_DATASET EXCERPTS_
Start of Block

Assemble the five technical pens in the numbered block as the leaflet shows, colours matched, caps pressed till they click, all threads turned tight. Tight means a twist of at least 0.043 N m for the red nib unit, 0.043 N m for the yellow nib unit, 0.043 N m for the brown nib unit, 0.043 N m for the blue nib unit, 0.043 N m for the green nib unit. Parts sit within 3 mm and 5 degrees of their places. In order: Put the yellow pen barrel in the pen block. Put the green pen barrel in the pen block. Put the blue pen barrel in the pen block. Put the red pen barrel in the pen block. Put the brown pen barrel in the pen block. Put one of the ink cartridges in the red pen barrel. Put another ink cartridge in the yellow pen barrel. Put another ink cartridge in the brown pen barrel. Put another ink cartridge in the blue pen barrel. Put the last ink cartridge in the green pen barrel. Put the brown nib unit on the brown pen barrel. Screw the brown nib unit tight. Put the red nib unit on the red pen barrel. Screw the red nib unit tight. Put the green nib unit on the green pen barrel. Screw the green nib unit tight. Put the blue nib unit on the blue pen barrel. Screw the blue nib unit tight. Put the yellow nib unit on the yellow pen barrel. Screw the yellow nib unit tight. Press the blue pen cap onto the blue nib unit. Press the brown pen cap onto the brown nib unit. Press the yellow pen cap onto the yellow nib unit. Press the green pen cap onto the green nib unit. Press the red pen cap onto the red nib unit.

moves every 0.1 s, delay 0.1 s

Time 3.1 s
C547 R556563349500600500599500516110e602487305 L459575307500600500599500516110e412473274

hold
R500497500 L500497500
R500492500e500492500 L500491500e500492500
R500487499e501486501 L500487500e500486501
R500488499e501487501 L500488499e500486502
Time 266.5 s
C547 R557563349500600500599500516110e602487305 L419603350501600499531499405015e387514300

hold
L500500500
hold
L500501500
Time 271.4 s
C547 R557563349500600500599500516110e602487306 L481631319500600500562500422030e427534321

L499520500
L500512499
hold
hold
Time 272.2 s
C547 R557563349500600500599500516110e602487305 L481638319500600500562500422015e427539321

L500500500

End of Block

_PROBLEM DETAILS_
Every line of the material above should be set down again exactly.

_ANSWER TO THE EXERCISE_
Assemble the five technical pens in the numbered block as the leaflet shows, colours matched, caps pressed till they click, all threads turned tight. Tight means a twist of at least 0.043 N m for the red nib unit, 0.043 N m for the yellow nib unit, 0.043 N m for the brown nib unit, 0.043 N m for the blue nib unit, 0.043 N m for the green nib unit. Parts sit within 3 mm and 5 degrees of their places. In order: Put the yellow pen barrel in the pen block. Put the green pen barrel in the pen block. Put the blue pen barrel in the pen block. Put the red pen barrel in the pen block. Put the brown pen barrel in the pen block. Put one of the ink cartridges in the red pen barrel. Put another ink cartridge in the yellow pen barrel. Put another ink cartridge in the brown pen barrel. Put another ink cartridge in the blue pen barrel. Put the last ink cartridge in the green pen barrel. Put the brown nib unit on the brown pen barrel. Screw the brown nib unit tight. Put the red nib unit on the red pen barrel. Screw the red nib unit tight. Put the green nib unit on the green pen barrel. Screw the green nib unit tight. Put the blue nib unit on the blue pen barrel. Screw the blue nib unit tight. Put the yellow nib unit on the yellow pen barrel. Screw the yellow nib unit tight. Press the blue pen cap onto the blue nib unit. Press the brown pen cap onto the brown nib unit. Press the yellow pen cap onto the yellow nib unit. Press the green pen cap onto the green nib unit. Press the red pen cap onto the red nib unit.

moves every 0.1 s, delay 0.1 s

Time 3.1 s
C547 R556563349500600500599500516110e602487305 L459575307500600500599500516110e412473274

hold
R500497500 L500497500
R500492500e500492500 L500491500e500492500
R500487499e501486501 L500487500e500486501
R500488499e501487501 L500488499e500486502
Time 266.5 s
C547 R557563349500600500599500516110e602487305 L419603350501600499531499405015e387514300

hold
L500500500
hold
L500501500
Time 271.4 s
C547 R557563349500600500599500516110e602487306 L481631319500600500562500422030e427534321

L499520500
L500512499
hold
hold
Time 272.2 s
C547 R557563349500600500599500516110e602487305 L481638319500600500562500422015e427539321

L500500500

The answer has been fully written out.